Last week, I wrote about the huge benefits and associated challenges of implementing "stretched" virtualization clusters. These offer tangible benefits over traditional hot/warm site implementations in that they allow workloads to be seamlessly migrated from one site to the other. In some cases, they even allow site fail-over to take place automatically.
But the expense of clustered storage -- not to mention the complexity involved -- put true stretched clusters out of reach for many organizations that could benefit from them. In spite of that, even if you don't have the right kind of back-end storage to implement a true stretched cluster, you may still be able to reap some of the flexibility benefits they bring to the table and ease the heavy lifting of complex upgrades and stringent uptime requirements.
Recently, I found myself faced with the prospect of upgrading a sizable dual-site virtualization infrastructure. Though each upgrade taken individually wasn't that complicated, a strict zero-downtime requirement meant that careful planning would be required. In the end, the solution leveraged many of the same concepts present in stretched clusters, illustrating that you can enjoy some of the benefits without having all of the pieces in place.
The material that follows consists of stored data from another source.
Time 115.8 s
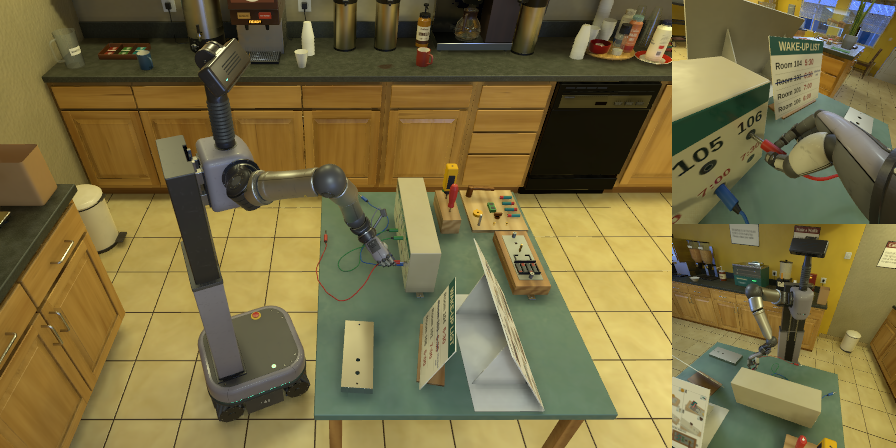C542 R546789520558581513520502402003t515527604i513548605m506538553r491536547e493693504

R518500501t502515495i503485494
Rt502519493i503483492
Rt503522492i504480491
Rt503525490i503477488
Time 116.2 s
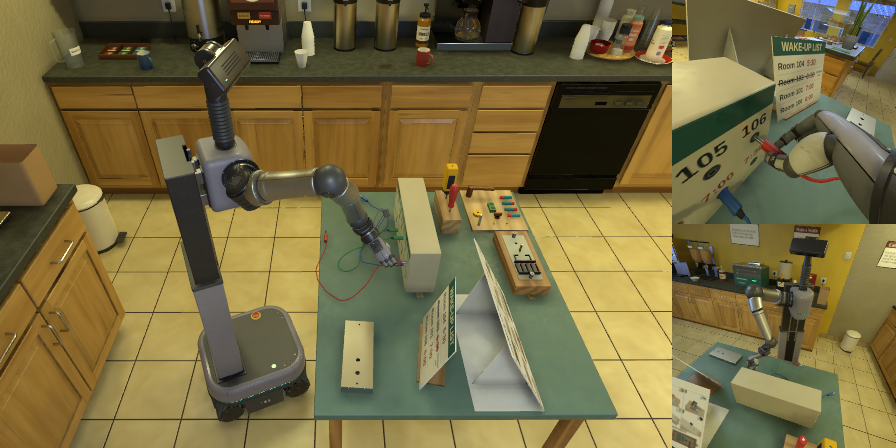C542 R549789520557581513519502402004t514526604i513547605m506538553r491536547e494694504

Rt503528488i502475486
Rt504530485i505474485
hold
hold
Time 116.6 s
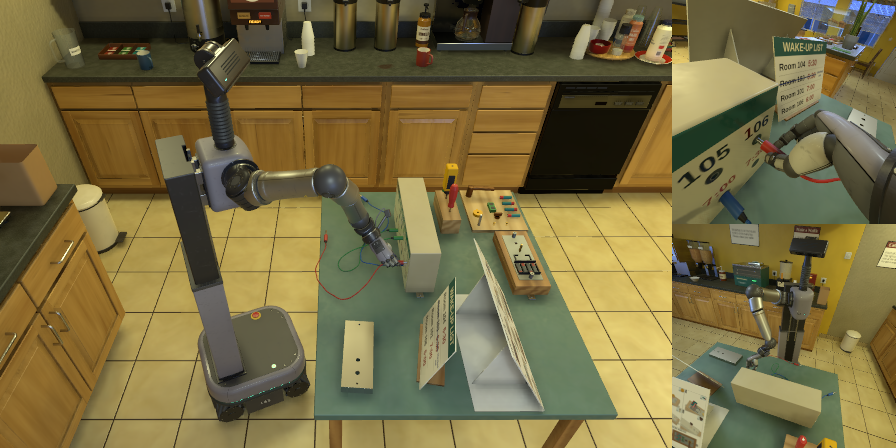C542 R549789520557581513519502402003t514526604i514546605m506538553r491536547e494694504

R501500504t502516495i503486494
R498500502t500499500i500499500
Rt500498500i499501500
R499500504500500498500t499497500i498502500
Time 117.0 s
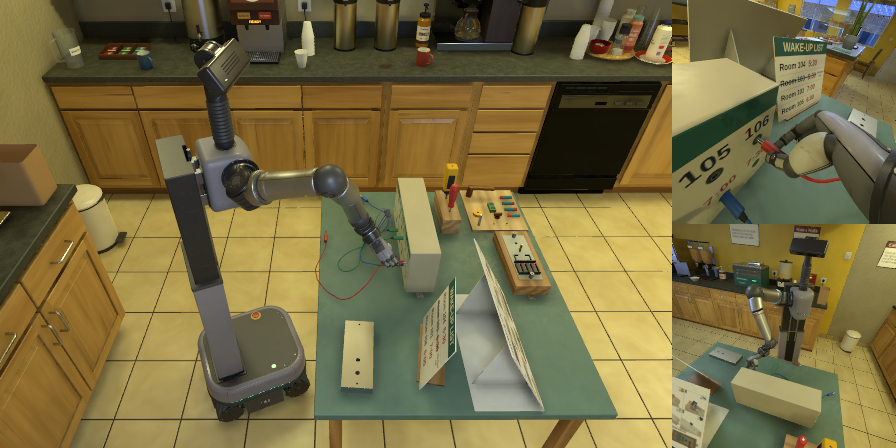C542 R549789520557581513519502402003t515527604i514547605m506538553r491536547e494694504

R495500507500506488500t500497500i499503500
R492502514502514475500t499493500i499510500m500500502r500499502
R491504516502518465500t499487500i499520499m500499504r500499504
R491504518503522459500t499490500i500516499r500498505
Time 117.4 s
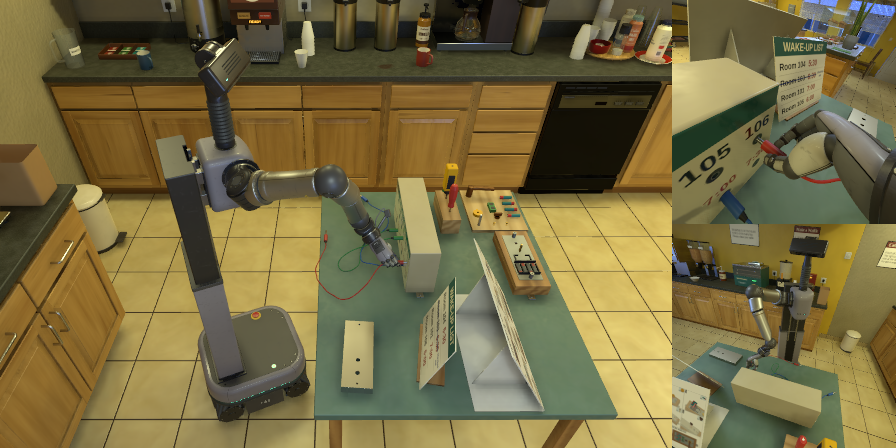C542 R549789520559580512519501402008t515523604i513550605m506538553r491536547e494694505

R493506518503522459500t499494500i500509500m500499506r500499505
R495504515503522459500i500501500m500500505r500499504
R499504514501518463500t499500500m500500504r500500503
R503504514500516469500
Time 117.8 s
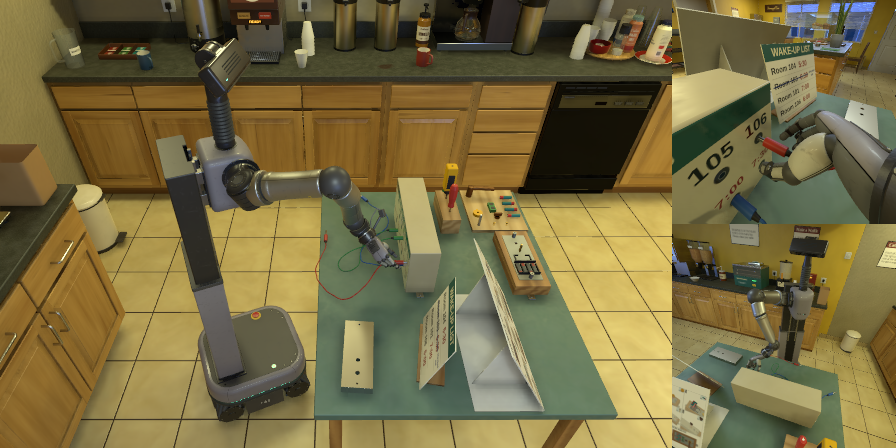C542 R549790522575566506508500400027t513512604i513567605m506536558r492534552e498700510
The pre-upgrade infrastructure consisted of two fiber-attached sites each with their own synchronously replicated Fibre Channel-based storage arrays and blade-based virtualization clusters. During the course of the upgrade, new virtualization blades would be implemented at the production site, the older production virtualization blades would be migrated to the recovery site, and the recovery site virtualization blades would be retired. Along the way, the hypervisor -- VMware vSphere in this case -- would also undergo a major version upgrade, along with all of its dependent components: vCenter, Site Recovery Manager, View, and so on.